また、検閲(censorship)を行い、異論を唱える者を弾圧・排除し、戦場で実際に何が起きているのか、内部の人間でさえも正確に把握することが難しくなっている。

 

独裁国家には国民が知るべきことをコントロールする方法がたくさんあるが、この問題は民主政治体制国家でもほとんど知られていない。

 

メディア組織はしばしば愛国的熱狂や政府の意図的な操作に屈することがある。

戦争当事国のエリートも国民も、戦争が自分たちの側に有利に進んでいると信じていれば、戦争を終結させようという圧力はあまりかからないだろう。

 

もちろん、全ての人が正しい訳ではないが、本当の状況が広く理解されるには、長い時間がかかるかもしれない。

 

1917年にイギリスのロイド・ジョージ首相が言ったように、「もし人々が戦場の状況を本当に知っていたら、戦争は明日にでも止められるだろう。しかし、もちろん彼らは知らないし、知ることもできない」ということとになる。

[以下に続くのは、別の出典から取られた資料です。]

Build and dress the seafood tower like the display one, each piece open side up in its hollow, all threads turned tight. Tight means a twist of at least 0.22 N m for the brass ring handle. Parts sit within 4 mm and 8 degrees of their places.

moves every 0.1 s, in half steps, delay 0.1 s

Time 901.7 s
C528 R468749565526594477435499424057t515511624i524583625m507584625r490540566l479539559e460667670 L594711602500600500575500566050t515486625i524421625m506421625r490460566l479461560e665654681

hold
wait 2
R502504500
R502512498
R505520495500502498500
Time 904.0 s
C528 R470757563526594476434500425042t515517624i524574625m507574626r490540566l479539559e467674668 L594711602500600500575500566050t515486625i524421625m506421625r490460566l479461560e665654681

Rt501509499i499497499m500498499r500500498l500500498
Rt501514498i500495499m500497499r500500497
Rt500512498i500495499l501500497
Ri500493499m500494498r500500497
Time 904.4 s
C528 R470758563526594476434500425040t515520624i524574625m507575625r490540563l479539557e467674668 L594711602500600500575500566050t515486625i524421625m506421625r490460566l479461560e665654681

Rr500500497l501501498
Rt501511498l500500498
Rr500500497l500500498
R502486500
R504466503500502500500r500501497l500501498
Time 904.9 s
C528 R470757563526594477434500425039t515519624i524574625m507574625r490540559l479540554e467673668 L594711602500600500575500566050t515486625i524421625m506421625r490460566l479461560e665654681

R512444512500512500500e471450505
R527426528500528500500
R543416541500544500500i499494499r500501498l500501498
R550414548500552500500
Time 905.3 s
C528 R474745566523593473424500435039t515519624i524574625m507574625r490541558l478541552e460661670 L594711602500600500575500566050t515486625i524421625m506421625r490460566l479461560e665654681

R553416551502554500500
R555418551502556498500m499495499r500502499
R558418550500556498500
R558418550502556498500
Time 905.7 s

戦争を始めた人々には、自分たちが勝利と言える何かを達成する前に戦争を終わらせようという意欲がほとんどない。

 

故フレッド・C・イクレ(彼はハト派ではなかった)は、その魅力的な著書『全ての戦争は終わらせねばならない(Every War Must End)』の中で、戦争を終結させるにはしばしば新しい指導者を迎え入れることが必要だと指摘している。

 

それは、戦争に進むことを選択した人々は、しばしば自分たちの誤りを認めたがらなかったり、認めることができなかったりするからだ。

 

このことは残念なニューズだ。

もちろん、全ての戦争は最終的に終結する。

 

しかし、犠牲が利益をはるかに上回る場合、それは冷たい慰めにしかならない。

 

この教訓は十分に明確である。

 

戦争は時に必要かもしれないが、最も不本意なものであり、切実な必要性の下にのみ行われるべきだ。

 

このような決定を下す立場にある人々は、戦争が予想や制御が困難な強力な政治的、社会的な力を解き放つことを決して忘れてはならない。

 

ひとたび戦争の犬(the dogs of war)(訳者註:戦争の惨禍)を解き放てば、誰が噛まれることになるかは分からない。

 

しかし、皆さんが考えているよりずっと長く、ずっと多くの費用がかかることは間違いない。

※スティーヴン・M・ウォルト:『フォーリン・ポリシー』誌コラムニスト。ハーヴァード大学ロバート・アンド・レニー・ベルファー記念国際関係論教授。